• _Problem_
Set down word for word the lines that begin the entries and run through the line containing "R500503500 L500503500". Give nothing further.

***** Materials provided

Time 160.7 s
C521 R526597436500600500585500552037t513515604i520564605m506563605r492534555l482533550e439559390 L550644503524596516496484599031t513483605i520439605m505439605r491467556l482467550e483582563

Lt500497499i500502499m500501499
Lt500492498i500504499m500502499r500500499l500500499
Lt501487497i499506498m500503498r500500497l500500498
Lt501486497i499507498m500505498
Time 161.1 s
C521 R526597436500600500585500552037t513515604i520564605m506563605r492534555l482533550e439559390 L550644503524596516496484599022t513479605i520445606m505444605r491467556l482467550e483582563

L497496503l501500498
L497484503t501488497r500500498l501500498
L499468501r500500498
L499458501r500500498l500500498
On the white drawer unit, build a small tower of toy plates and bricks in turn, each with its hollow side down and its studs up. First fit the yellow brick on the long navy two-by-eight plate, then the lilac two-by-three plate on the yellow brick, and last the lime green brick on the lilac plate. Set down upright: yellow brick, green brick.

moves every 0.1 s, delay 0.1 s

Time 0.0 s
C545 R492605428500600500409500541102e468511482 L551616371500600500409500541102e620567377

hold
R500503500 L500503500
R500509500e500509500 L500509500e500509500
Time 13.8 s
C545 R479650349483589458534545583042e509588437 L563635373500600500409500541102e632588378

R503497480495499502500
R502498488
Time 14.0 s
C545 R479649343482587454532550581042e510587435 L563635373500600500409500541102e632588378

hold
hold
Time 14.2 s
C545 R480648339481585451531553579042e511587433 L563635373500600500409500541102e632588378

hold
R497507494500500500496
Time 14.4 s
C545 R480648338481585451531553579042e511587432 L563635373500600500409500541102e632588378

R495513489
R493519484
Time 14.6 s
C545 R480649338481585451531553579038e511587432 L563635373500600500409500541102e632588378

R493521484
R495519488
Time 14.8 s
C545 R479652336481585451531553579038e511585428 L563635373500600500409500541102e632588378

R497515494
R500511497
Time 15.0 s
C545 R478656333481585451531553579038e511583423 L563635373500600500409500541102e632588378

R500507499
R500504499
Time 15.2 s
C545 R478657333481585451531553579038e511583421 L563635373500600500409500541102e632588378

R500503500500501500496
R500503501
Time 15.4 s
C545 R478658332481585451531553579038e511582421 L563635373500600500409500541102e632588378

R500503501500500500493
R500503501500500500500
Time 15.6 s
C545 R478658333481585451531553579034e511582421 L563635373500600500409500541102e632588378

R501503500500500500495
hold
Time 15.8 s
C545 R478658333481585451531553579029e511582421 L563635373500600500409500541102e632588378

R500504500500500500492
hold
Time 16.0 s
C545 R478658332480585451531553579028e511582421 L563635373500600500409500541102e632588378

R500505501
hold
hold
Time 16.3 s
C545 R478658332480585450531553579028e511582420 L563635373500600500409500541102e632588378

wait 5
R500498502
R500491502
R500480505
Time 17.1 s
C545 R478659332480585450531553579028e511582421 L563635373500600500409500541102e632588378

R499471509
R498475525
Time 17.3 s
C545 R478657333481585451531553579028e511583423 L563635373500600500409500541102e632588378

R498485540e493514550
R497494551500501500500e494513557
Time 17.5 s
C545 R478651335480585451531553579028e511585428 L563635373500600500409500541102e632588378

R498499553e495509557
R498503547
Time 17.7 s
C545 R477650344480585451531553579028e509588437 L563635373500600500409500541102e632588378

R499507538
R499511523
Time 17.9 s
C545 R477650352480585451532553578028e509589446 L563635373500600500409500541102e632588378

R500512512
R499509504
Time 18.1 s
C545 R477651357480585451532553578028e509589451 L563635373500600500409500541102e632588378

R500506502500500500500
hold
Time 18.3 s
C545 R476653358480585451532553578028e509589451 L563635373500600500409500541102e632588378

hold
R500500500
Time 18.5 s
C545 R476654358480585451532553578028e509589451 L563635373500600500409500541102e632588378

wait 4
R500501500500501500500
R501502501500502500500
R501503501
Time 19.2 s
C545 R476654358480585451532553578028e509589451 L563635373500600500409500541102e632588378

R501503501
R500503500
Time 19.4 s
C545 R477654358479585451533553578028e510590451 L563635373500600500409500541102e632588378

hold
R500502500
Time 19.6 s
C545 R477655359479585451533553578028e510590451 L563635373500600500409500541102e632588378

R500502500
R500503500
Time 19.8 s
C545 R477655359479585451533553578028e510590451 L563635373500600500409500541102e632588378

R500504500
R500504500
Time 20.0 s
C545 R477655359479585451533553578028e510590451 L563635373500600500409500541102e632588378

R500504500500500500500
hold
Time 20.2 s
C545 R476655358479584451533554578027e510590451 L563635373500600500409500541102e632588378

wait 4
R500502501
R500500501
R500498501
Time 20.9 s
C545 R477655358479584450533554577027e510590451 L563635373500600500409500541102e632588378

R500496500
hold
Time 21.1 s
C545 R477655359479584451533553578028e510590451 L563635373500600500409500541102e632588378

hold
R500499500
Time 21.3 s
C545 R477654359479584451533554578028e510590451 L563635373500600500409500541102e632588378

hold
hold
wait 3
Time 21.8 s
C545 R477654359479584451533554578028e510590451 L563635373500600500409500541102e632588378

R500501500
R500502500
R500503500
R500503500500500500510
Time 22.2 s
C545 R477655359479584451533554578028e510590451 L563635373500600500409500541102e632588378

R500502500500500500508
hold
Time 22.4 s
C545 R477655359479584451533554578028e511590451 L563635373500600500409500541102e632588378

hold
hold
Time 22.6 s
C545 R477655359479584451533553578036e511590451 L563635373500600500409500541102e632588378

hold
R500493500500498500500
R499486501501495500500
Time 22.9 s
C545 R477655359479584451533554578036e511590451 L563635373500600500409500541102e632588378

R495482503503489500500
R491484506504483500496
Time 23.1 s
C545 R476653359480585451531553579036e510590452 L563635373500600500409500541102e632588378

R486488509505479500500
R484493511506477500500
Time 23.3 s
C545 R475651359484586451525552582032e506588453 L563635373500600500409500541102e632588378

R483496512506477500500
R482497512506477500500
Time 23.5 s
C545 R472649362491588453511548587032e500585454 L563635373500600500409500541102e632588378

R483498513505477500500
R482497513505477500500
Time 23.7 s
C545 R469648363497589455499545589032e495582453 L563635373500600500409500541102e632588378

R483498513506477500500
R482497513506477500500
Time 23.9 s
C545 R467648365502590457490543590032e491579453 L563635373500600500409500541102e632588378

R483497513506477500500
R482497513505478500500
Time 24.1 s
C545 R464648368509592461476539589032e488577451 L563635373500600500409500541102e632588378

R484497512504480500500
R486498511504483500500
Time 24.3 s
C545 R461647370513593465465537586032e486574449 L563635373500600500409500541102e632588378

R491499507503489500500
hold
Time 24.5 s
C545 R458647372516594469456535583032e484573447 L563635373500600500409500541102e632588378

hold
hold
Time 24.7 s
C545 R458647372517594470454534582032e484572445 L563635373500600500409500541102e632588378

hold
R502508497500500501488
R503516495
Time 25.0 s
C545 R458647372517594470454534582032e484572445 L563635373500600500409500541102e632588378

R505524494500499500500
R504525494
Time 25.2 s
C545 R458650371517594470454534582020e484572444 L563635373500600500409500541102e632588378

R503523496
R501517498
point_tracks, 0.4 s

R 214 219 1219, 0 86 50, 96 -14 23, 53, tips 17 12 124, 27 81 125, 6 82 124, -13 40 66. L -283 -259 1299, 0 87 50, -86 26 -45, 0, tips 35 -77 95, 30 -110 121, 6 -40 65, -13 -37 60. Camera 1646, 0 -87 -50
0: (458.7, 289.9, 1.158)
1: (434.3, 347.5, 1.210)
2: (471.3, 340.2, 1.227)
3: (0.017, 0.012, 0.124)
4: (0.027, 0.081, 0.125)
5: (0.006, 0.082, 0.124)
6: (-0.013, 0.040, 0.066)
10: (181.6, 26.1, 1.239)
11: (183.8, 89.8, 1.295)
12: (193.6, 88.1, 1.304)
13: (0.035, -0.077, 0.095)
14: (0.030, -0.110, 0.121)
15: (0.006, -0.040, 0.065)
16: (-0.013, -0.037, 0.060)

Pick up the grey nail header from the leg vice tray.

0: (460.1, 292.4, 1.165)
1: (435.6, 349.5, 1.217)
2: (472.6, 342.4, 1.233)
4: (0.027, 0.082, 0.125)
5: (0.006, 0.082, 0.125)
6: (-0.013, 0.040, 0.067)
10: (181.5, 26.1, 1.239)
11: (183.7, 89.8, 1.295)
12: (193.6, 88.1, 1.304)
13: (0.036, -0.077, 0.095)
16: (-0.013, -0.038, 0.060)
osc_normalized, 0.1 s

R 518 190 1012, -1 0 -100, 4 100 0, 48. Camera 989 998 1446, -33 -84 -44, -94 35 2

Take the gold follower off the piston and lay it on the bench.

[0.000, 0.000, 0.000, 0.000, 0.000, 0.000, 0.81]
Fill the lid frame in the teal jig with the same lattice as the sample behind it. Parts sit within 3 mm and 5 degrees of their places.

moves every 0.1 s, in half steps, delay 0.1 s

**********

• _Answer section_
Time 160.7 s
C521 R526597436500600500585500552037t513515604i520564605m506563605r492534555l482533550e439559390 L550644503524596516496484599031t513483605i520439605m505439605r491467556l482467550e483582563

Lt500497499i500502499m500501499
Lt500492498i500504499m500502499r500500499l500500499
Lt501487497i499506498m500503498r500500497l500500498
Lt501486497i499507498m500505498
Time 161.1 s
C521 R526597436500600500585500552037t513515604i520564605m506563605r492534555l482533550e439559390 L550644503524596516496484599022t513479605i520445606m505444605r491467556l482467550e483582563

L497496503l501500498
L497484503t501488497r500500498l501500498
L499468501r500500498
L499458501r500500498l500500498
On the white drawer unit, build a small tower of toy plates and bricks in turn, each with its hollow side down and its studs up. First fit the yellow brick on the long navy two-by-eight plate, then the lilac two-by-three plate on the yellow brick, and last the lime green brick on the lilac plate. Set down upright: yellow brick, green brick.

moves every 0.1 s, delay 0.1 s

Time 0.0 s
C545 R492605428500600500409500541102e468511482 L551616371500600500409500541102e620567377

hold
R500503500 L500503500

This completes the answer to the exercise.